The idea was thought of again in 1983 when third division side Lechia Gdańsk unexpectedly won the Polish Cup. Activists of Lechia pushed for the creation of the Super Cup, and with both Lechia and the Champions of Poland, Lech, both having a week available for a game before the start of the following season agreed to hold the inaugural Super Cup competition.

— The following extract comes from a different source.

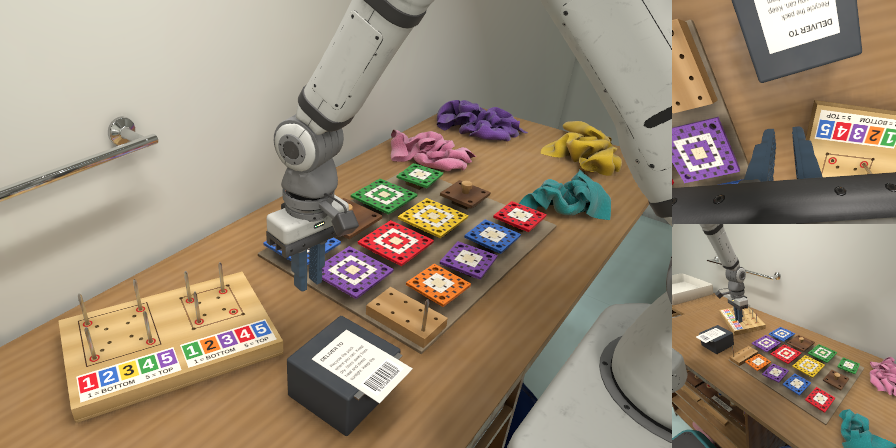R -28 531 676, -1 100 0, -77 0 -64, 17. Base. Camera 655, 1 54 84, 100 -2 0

While the game was seen as an entertaining spectacle and was enjoyed by the crowd in Gdańsk, it was not until 1987 when the Polish Football Association with the help of the Gloria Victis Foundation (who helped fund the competition while the cups proceeds went to the foundation), before the Super Cup became an annual competition in Poland.

== Match ==
30 July 1983
Lechia Gdańsk 1-0 Lech Poznań
  Lechia Gdańsk: Jerzy Kruszczyński 88'

| GK | POL Tadeusz Fajfer |
| DF | POL Andrzej Marchel |
| DF | POL Lech Kulwicki |
| DF | POL Andrzej Salach |
| DF | POL Dariusz Raczyński |
| MF | POL Aleksander Cybulski |
| MF | POL Jacek Grembocki |
| MF | POL Dariusz Wójtowicz |
| FW | POL Maciej Kaminski |
| FW | POL Jerzy Kruszczyński |
| FW | POL Ryszard Polak |
Manager:
POL Jerzy Jastrzębowski
| GK | POL Jan Szczech |
| DF | POL Henryk Pałka |
| DF | POL Ryszard Kałużyński |
| DF | POL Adam Wilczek |
| DF | POL Jan Mirka |
| MF | POL Andrzej Sliz |
| MF | POL Marcin Żemajtis |
| MF | POL Zbigniew Żurek |
| MF | POL Marian Czernohorski |
| FW | POL Marek Majka |
| FW | POL Marian Brzezoń | |
Substitutes:
| FW | POL Henryk Tkocz | |
Manager:
POL Teodor Wieczorek

==Trophy==
The trophy was funded by the Katowice Daily Sport newspaper and was made by miners from the Szombierki Coal Mine out of a lump of coal. After Lechia won the trophy it was displayed in the club's conference room, due to this also being where the Pomeranian Football Association held their meetings. At some point the trophy was lost, it was not found again until 2014 in a slightly damaged condition and underwent renovation works. Currently the trophy is on display in the Lechia Museum at Stadion Gdańsk.